Elevated glucocorticoid levels are responsible for induction of tyrosine hydroxylase mRNA expression, phosphorylation, and enzyme activity in the nucleus of the solitary tract during morphine withdrawal.

Chronic opiate exposure induces neurochemical adaptations in the noradrenergic system. Enhanced responsiveness of the hypothalamo-pituitary-adrenal axis after morphine withdrawal has been associated with hyperactivity of ascending noradrenergic input from the nucleus of the solitary tract (NTS-A(2)) cell group to the hypothalamic paraventricular nucleus (PVN). This study addressed the role of morphine withdrawal-induced corticosterone (CORT) release in regulation of tyrosine hydroxylase (TH), the rate-limiting enzyme of catecholamine biosynthesis in adrenalectomized (ADX) rats supplemented with low CORT pellet (ADX plus CORT). Present results show that in sham-ADX rats, noradrenergic neurons in the NTS-A(2) became activated during morphine withdrawal, as indicated by increased TH mRNA expression. However, this induction of TH expression is not detected in ADX plus CORT rats that are unable to mount CORT secretory response to morphine withdrawal. Total TH protein levels were elevated in the NTS-A(2) from sham-operated rats during morphine dependence and withdrawal, whereas we did not find any alteration in ADX plus CORT animals. Furthermore, high levels of TH phosphorylated (activated) at Ser31 (but not at Ser40) were found in the A(2) area from sham-morphine withdrawn rats. Consistent with these effects, we observed an increase in the enzyme activity of TH in the PVN. However, induction of morphine withdrawal to ADX plus CORT animals did not alter the phosphorylation (activation) of TH in NTS-A(2) and decreased TH activity in the PVN. These results suggest the existence of a positive reverberating circle in which elevated glucocorticoids during morphine abstinence play a permissive role in morphine withdrawal-induced activation of noradrenergic pathway innervating the PVN.

Regulation of serine (Ser)-31 and Ser40 tyrosine hydroxylase phosphorylation during morphine withdrawal in the hypothalamic paraventricular nucleus and nucleus tractus solitarius-A2 cell group: role of ERK1/2.

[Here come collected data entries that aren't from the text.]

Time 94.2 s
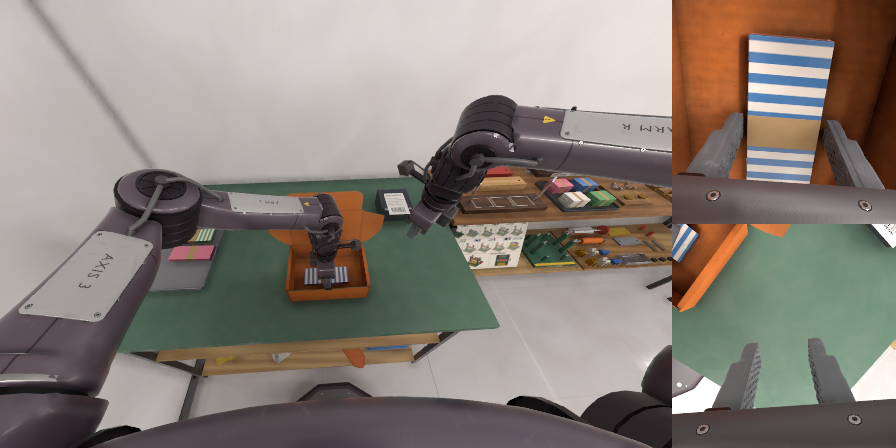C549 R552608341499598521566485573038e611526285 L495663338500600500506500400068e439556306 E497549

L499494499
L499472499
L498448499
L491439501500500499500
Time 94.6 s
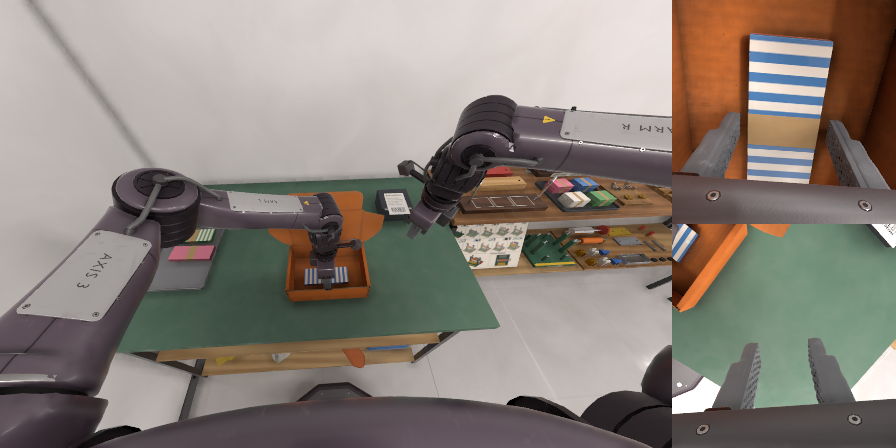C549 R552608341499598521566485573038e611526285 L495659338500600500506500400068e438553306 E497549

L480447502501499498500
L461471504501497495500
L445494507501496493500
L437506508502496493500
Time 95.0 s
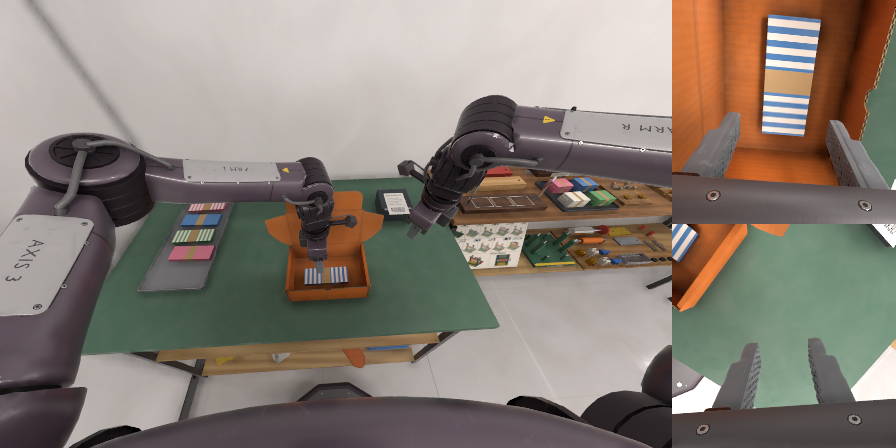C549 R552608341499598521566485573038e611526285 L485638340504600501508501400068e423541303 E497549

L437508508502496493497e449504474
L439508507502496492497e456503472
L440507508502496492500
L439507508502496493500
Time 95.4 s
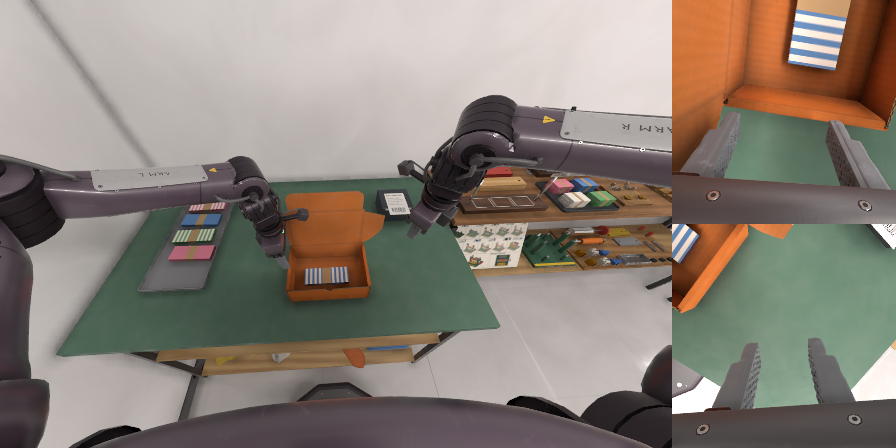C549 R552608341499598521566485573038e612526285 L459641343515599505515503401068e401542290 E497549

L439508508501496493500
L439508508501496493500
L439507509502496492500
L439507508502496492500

Our previous studies have shown that naloxone-induced morphine withdrawal increases the hypothalamic-pituitary-adrenocortical (HPA) axis activity, which is dependent on a hyperactivity of noradrenergic pathways [nucleus tractus solitarius (NTS) A(2)] innervating the hypothalamic paraventricular nucleus (PVN). Short-term regulation of catecholamine biosynthesis occurs through phosphorylation of tyrosine hydroxylase (TH), which enhances enzymatic activity. In the present study, the effect of morphine withdrawal on site-specific TH phosphorylation in the PVN and NTS-A(2) was determined by quantitative blot immunolabeling and immunohistochemistry using phosphorylation state-specific antibodies. We show that naloxone-induced morphine withdrawal phosphorylates TH at Serine (Ser)-31 but not Ser40 in PVN and NTS-A(2), which is associated with both an increase in total TH immunoreactivity in NTS-A(2) and an enhanced TH activity in the PVN. In addition, we demonstrated that TH neurons phosphorylated at Ser31 coexpress c-Fos in NTS-A(2). We then tested whether pharmacological inhibition of ERK activation by ERK kinase contributes to morphine withdrawal-induced phosphorylation of TH at Ser31. We show that the ability of morphine withdrawal to stimulate phosphorylation at this seryl residue is reduced by SL327, an inhibitor of ERK(1/2) activation. These results suggest that morphine withdrawal increases noradrenaline turnover in the PVN, at least in part, via ERK(1/2)-dependent phosphorylation of TH at Ser31.